To integrate functions involving $e^x$, $\cos x$, and $\sin x$, use integration by parts and simplify the result step by step. Don't forget the constant of integration, $C$.
We are given the integral:
\[
\int e^x (\cos x - \sin x) \, dx.
\]
To solve this, we can split the integral into two parts:
\[
\int e^x \cos x \, dx - \int e^x \sin x \, dx.
\]
Now, we can solve each of these integrals using integration by parts. Recall the formula for integration by parts:
\[
\int u \, dv = uv - \int v \, du.
\]
First Integral: $\int e^x \cos x \, dx$
Let:
- $u = \cos x \quad \text{and} \quad dv = e^x \, dx$,
so that:
- $du = -\sin x \, dx \quad \text{and} \quad v = e^x$.

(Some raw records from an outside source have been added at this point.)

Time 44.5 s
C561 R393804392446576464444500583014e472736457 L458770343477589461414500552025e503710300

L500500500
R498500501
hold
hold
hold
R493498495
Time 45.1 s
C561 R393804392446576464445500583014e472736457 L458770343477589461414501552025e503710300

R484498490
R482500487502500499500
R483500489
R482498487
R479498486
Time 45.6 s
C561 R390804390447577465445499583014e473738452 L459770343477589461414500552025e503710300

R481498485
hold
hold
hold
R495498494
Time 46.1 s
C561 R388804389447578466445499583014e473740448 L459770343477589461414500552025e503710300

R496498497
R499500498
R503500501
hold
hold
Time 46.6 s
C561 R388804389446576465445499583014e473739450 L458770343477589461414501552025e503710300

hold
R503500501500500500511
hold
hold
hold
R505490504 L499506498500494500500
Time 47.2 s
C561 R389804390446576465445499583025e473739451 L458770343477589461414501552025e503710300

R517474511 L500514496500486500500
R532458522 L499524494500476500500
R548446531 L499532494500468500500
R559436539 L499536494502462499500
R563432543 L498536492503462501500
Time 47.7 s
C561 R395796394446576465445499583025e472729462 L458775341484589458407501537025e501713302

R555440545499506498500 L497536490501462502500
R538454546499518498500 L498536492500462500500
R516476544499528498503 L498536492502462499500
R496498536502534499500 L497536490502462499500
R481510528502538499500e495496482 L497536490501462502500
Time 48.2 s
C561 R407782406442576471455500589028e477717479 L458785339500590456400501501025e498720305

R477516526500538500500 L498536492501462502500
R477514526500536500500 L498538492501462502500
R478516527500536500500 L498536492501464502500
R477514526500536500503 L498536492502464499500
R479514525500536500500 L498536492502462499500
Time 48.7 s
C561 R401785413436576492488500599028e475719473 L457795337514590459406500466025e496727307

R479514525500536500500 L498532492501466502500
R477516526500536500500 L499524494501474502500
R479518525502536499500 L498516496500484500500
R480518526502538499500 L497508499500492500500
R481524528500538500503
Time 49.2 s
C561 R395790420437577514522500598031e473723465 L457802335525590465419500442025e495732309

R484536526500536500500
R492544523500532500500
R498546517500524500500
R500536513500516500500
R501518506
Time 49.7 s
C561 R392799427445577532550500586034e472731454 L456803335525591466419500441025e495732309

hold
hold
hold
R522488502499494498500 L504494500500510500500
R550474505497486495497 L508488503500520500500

Using the integration by parts formula:
\[
\int e^x \cos x \, dx = e^x \cos x - \int e^x (-\sin x) \, dx = e^x \cos x + \int e^x \sin x \, dx.
\]
Second Integral: $\int e^x \sin x \, dx$
Let:
- $u = \sin x \quad \text{and} \quad dv = e^x \, dx$,
so that:
- $du = \cos x \, dx \quad \text{and} \quad v = e^x$.
Using the integration by parts formula:
\[
\int e^x \sin x \, dx = e^x \sin x - \int e^x \cos x \, dx.
\]
Substituting Back
Now substitute the second integral into the expression for the first integral:
\[
\int e^x \cos x \, dx = e^x \cos x + \left( e^x \sin x - \int e^x \cos x \, dx \right).
\]
Simplifying:
\[
\int e^x \cos x \, dx + \int e^x \cos x \, dx = e^x \cos x + e^x \sin x,
\]
\[
2 \int e^x \cos x \, dx = e^x (\cos x + \sin x),
\]
\[
\int e^x \cos x \, dx = \frac{e^x (\cos x + \sin x)}{2}.
\]
Thus, the final integral is:
\[
\int e^x (\cos x - \sin x) \, dx = e^x \cos x + C.
\]